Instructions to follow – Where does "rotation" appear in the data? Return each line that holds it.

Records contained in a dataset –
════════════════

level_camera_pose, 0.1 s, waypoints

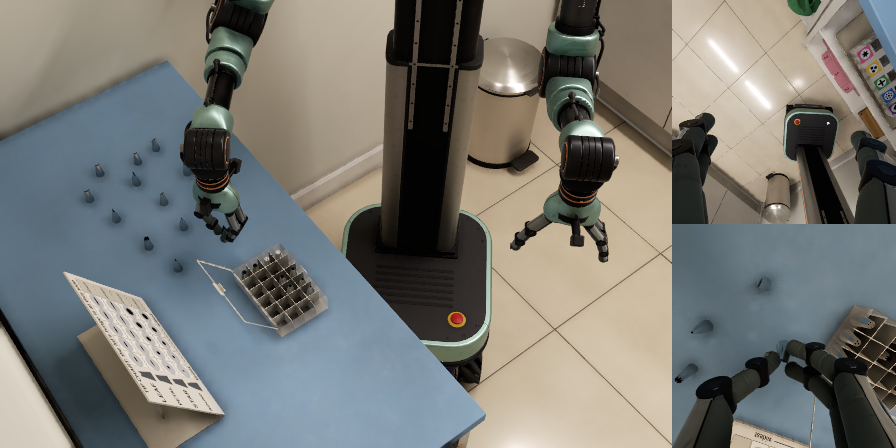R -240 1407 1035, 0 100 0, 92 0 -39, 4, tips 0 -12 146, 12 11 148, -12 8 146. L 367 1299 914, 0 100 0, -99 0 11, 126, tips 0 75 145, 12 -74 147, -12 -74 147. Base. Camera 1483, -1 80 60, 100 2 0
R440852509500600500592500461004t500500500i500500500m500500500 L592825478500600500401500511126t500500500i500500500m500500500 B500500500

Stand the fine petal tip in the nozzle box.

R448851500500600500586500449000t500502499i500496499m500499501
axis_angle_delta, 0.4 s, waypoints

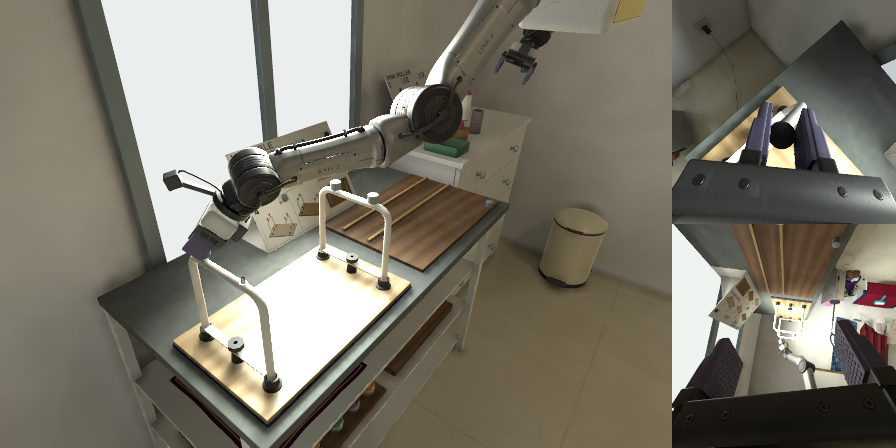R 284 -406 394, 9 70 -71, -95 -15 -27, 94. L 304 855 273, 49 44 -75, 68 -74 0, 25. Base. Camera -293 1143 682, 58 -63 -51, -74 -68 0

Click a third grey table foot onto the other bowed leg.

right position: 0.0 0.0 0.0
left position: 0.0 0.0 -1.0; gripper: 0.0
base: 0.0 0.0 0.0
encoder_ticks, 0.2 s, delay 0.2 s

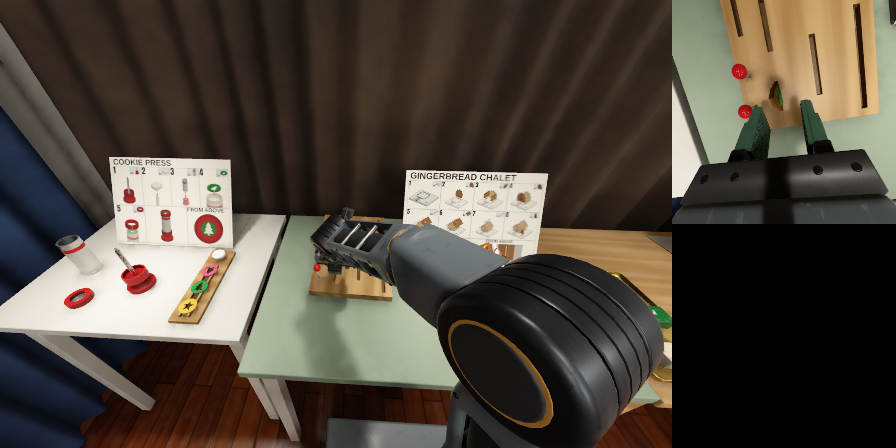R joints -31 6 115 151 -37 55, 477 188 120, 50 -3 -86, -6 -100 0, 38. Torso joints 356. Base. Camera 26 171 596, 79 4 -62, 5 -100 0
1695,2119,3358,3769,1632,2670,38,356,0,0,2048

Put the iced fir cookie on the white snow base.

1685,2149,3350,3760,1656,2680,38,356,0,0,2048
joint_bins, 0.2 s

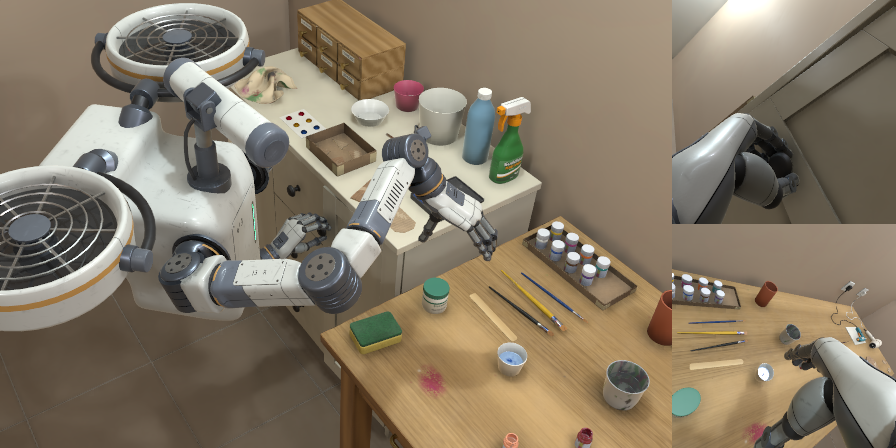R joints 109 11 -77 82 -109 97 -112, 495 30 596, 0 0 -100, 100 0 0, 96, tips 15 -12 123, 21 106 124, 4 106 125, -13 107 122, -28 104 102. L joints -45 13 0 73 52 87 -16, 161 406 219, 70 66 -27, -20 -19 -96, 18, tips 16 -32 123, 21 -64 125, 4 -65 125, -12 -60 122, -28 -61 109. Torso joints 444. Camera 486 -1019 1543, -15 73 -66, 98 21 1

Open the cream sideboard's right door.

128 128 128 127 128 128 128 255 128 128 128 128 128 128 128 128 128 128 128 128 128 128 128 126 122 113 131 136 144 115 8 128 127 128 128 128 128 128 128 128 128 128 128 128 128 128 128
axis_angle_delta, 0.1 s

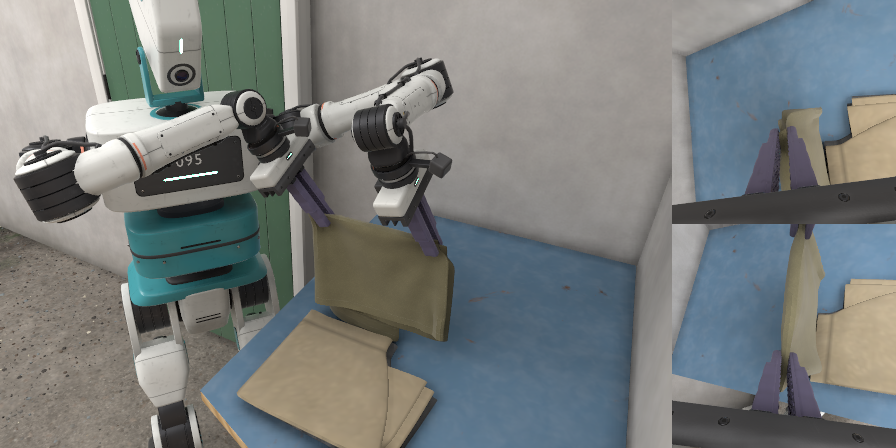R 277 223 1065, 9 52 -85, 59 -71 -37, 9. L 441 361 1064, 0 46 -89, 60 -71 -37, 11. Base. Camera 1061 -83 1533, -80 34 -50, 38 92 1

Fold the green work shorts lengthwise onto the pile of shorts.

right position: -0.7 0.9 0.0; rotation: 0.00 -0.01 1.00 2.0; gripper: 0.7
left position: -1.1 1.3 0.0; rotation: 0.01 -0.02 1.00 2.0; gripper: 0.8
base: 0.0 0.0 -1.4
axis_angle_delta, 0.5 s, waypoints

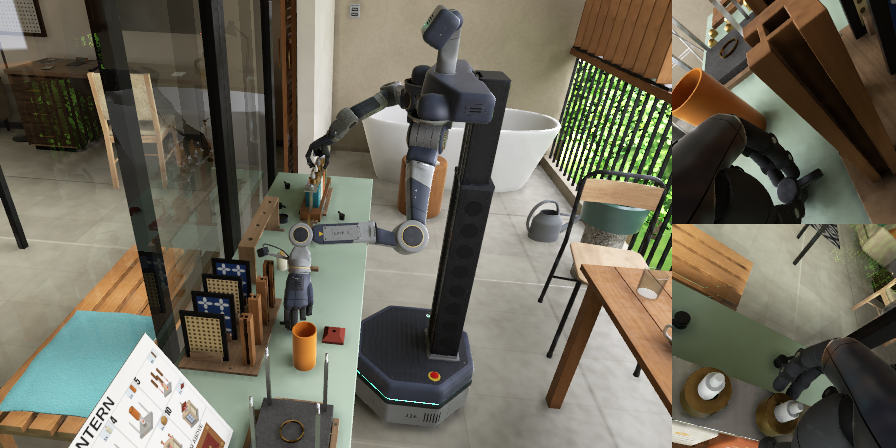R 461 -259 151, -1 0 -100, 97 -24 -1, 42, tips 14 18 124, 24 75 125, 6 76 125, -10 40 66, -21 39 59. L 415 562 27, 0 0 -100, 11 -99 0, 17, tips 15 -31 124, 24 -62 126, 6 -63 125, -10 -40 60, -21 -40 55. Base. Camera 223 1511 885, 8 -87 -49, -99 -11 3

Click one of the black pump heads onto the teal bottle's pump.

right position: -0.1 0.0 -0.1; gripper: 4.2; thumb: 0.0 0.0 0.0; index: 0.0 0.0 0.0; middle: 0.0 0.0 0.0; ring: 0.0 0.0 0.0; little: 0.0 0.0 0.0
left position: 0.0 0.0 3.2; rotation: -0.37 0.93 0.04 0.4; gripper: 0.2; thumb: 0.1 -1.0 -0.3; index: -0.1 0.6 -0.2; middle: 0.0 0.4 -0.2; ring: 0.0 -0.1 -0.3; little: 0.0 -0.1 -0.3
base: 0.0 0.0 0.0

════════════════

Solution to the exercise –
right position: -0.7 0.9 0.0; rotation: 0.00 -0.01 1.00 2.0; gripper: 0.7
left position: -1.1 1.3 0.0; rotation: 0.01 -0.02 1.00 2.0; gripper: 0.8
left position: 0.0 0.0 3.2; rotation: -0.37 0.93 0.04 0.4; gripper: 0.2; thumb: 0.1 -1.0 -0.3; index: -0.1 0.6 -0.2; middle: 0.0 0.4 -0.2; ring: 0.0 -0.1 -0.3; little: 0.0 -0.1 -0.3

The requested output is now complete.